From a leasing startup to a global IT operations platform for SMEs
Founded in April 2019, Fleet initially developed around a leasing offering that enabled SMEs to spread their IT investments over time.
The company has gradually expanded its positioning to support SMEs with 5 to 500 employees, often with a strong international footprint, built around three core pillars: IT procurement, with deliveries to over 120 countries in under 48 hours, day-to-day IT fleet management, and cybersecurity.
The more complex the hiring process is — remote teams, multiple geographies, cross-border employees—the more valuable Fleet becomes.
“Growth creates operational complexity, and we remove that friction,” explained Marian.
An international playbook
Fleet delivers in roughly 20 countries spanning India, Asia, and Africa, and operates across Europe and the US — a structure Marian says strengthens its cross-border positioning.
“We see more US companies operating in Europe and Indian companies choosing us because we specialise in cross-border setups. Internationalisation has been a major driver.”
Alongside its geographic expansion, the company has become more sales-led.
“We invested in building the team and improving execution on that side,” he adds.
Marian argues the company occupies a unique position in the market.
“Fortunately, Fleet doesn’t have direct competitors offering an international solution that combines leasing, financing, purchasing, warranty, insurance, and cybersecurity in one platform. I don’t think there’s another player delivering that full stack across so many geographies.”
In 2025, the company recorded growth of over 90 per cent, while maintaining a profitable model and a deliberately lean organisation.
Marian attributes the company’s growth to disciplined execution and a deliberate push into international markets. “It was mainly execution.”
“We expanded into multiple geographies and built a playbook for international expansion that works. Now we can replicate it market by market, and that’s given us a growing footprint.
We believe we’ve reached strong product-market fit. Every time we open a new market, customers respond very well.
We don’t face much direct competition, and our retention is strong — customers stay with us and keep adding equipment and licences.”
Bootstrapping is a strategy, not an ideology
Marian says the decision to bootstrap versus raise venture capital ultimately comes down to business fundamentals and founder priorities.
“Bootstrapping isn’t for everyone, just like venture capital isn’t for everyone”, he contends.
“It depends on your business model.
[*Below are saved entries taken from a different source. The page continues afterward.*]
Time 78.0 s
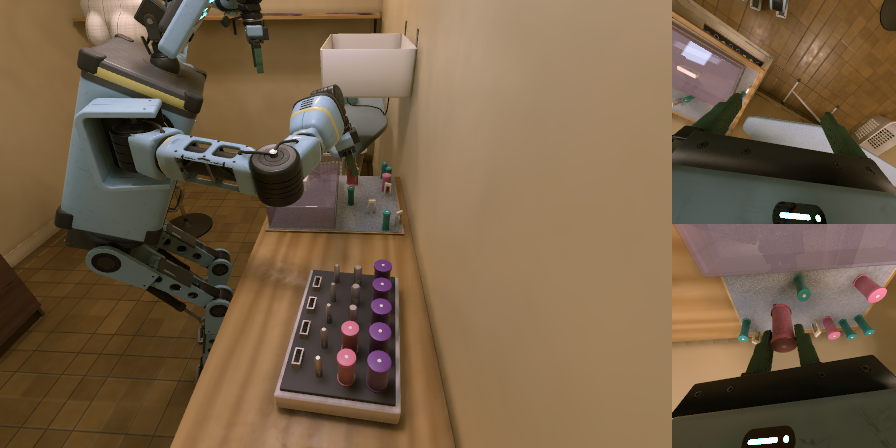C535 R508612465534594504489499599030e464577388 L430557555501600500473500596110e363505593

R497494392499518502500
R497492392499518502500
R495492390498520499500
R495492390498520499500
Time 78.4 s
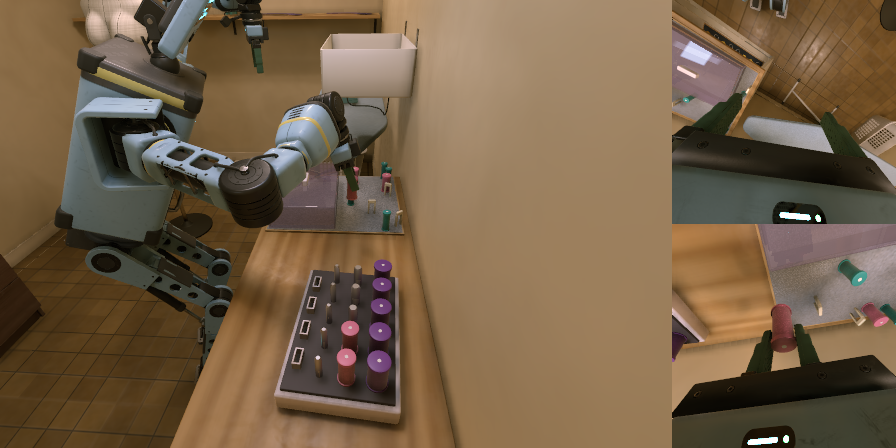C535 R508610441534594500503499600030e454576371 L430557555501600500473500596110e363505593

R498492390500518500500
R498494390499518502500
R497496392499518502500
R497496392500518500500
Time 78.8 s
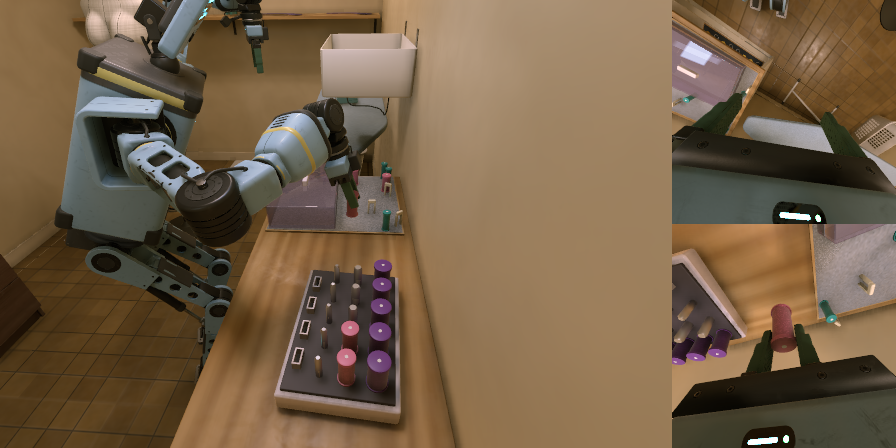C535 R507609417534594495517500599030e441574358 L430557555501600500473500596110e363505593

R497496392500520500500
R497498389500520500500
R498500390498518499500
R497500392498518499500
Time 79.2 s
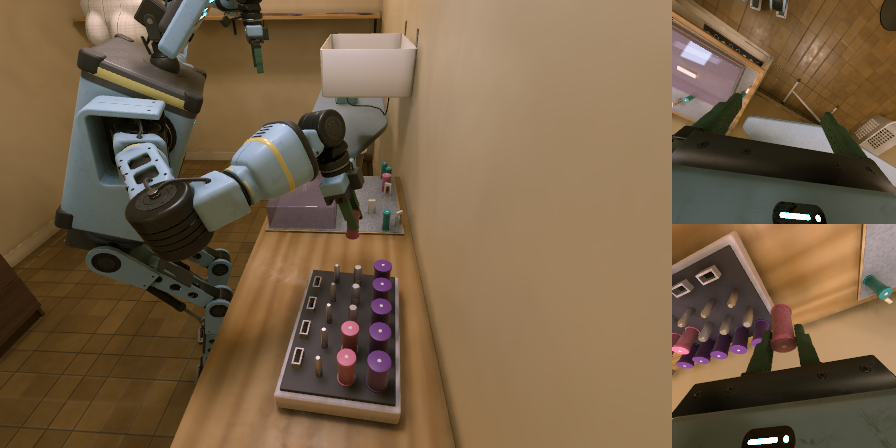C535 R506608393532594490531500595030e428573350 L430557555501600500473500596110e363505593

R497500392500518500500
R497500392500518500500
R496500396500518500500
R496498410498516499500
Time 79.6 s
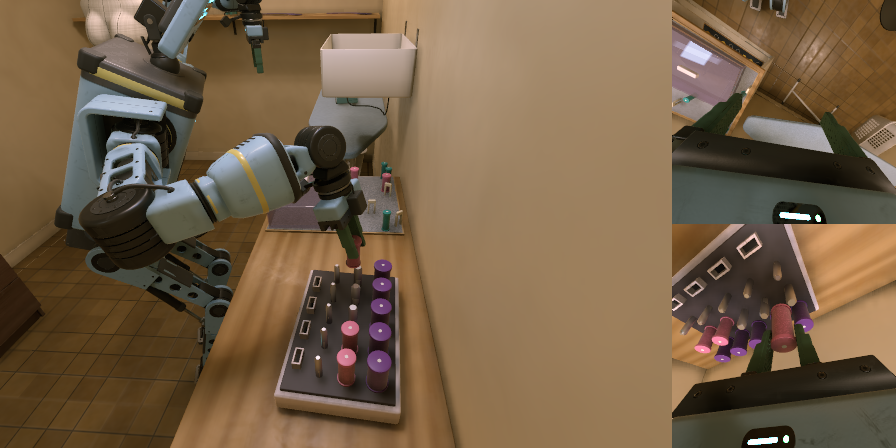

You have to ask whether your company can generate the cash flow required to sustain growth.”
He argues that venture capital is best suited to companies designed for extreme scale.
“VC makes sense when you’re building something that could reach billion-euro scale — typically a highly scalable tech platform with recurring revenue and strong margins.”
Bootstrapping, by contrast, follows a different timeline and philosophy.
“It’s about strong cash flow, good margins, and long-term value creation. You may not build a billion-euro company in ten years — maybe in forty. It’s a different path, but it’s a great one.”
Marian stresses that the choice is not ideological.
“I’m also a venture investor myself, so I don’t see VC as bad. The key is deciding what you’re optimising for. If you bootstrap, your model must support operations and growth through working capital and healthy margins. You also need clarity on product-market fit early.”
Today, Fleet employs 45 people across Paris and Barcelona, serves nearly 2,000 clients — including Swedish unicorn Lovable, restaurant group Nouvelle Garde and Les Merveilleux de Fred — and operates actively in around ten European countries as well as in the United States.